Keeping students engaged in class is a constant challenge for
educators, especially in districts such as DPS, where funds and
technology are limited.
Yet in Diana Skinner's fourth-grade Project SEED class at Chrysler
Elementary School, students are smiling ear to ear and appear ready
to jump out of their seats as questions are posed about math.
As student Trey Henry works out a math problem on the chalkboard,
half of the students extend their arms above their heads, wildly
waving their hands and fingers and smiling.

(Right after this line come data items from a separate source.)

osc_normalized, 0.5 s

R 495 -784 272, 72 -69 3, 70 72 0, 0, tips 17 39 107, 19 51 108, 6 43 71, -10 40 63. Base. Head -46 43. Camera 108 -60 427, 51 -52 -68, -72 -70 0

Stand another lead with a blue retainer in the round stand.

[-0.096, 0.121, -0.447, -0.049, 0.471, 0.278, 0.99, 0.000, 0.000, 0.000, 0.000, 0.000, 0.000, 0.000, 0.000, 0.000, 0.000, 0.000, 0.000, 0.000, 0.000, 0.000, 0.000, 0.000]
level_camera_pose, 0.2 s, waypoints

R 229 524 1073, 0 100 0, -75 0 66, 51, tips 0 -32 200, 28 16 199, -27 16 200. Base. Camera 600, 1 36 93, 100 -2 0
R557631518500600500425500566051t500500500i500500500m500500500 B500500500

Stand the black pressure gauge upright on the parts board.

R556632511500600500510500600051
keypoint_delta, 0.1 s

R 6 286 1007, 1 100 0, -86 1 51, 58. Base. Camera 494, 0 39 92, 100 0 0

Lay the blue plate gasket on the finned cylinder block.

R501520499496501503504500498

Another group rotates
fists in a circle to communicate disagreement, using silent hand
signals that are the kids' way of helping each other solve math
Teachers say most students feel comfortable in the SEED atmosphere,
and hand signals are a safe way for shy students to get involved
Principal Wendy Shirley said Project SEED is successful at her school
because students are engaged. "You see a reduction in discipline
problems. None of them are afraid to raise their hand. You see that
level of confidence," she said.
Daniel J. Mulligan, Detroit director of Project SEED, said a video
study by an international math organization examined classroom
teaching practices. It found that in math, improved learning was
consistently linked to allowing students to struggle.
"Too often, teachers feel compelled to give students the answer, as
opposed to the Project SEED pedagogical practice of letting the
students figure it out for themselves and then explaining how they
arrived at their conclusions," Mulligan said.
The extra support is needed.
According to the Education Dashboard kept by the Michigan Department
of Education, 8.9 percent of Detroit Public Schools students in
grades 3-8 are proficient in math.
A global study released last month revealed American fourth-graders
are performing better than they were four years ago in math and
reading, but students who are four years older show no such progress.
Although the United States remains in the top dozen or so countries
in all subjects tested, the gap between the United States and the
top-performing nations is much wider at the eighth-grade level,
especially in math, said Jack Buckley, commissioner of the National
Center for Education Statistics, which coordinated the U.S. portion
of the international exam.
The study showed that by eighth grade, American students have fallen
behind their Russian, Japanese and Taiwanese counterparts in math and
trail students from Hong Kong, Slovenia and South Korea in science.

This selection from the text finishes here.